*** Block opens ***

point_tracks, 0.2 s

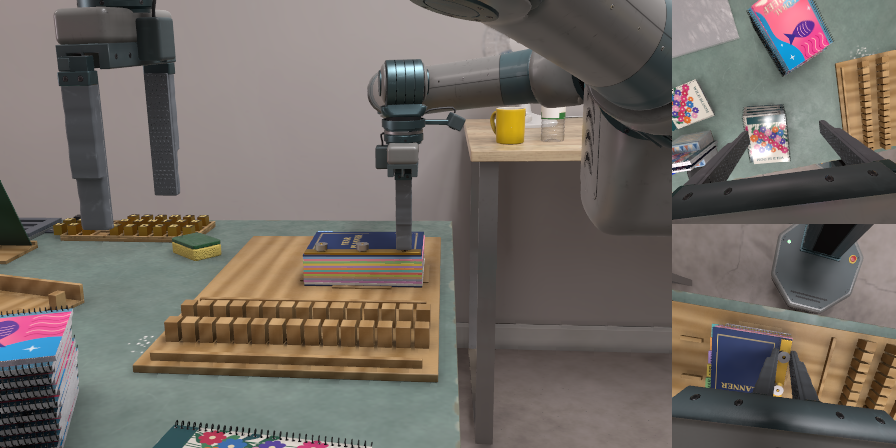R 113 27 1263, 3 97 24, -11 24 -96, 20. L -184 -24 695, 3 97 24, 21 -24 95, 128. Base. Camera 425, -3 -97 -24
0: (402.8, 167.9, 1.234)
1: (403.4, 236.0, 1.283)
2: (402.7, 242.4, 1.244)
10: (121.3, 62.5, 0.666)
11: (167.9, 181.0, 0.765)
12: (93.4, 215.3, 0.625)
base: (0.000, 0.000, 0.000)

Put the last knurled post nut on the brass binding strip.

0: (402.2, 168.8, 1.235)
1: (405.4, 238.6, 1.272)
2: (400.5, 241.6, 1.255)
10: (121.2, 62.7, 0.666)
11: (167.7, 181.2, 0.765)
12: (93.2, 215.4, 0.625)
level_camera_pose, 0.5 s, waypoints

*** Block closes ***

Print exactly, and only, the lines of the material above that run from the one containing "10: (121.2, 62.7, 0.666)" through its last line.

10: (121.2, 62.7, 0.666)
11: (167.7, 181.2, 0.765)
12: (93.2, 215.4, 0.625)
level_camera_pose, 0.5 s, waypoints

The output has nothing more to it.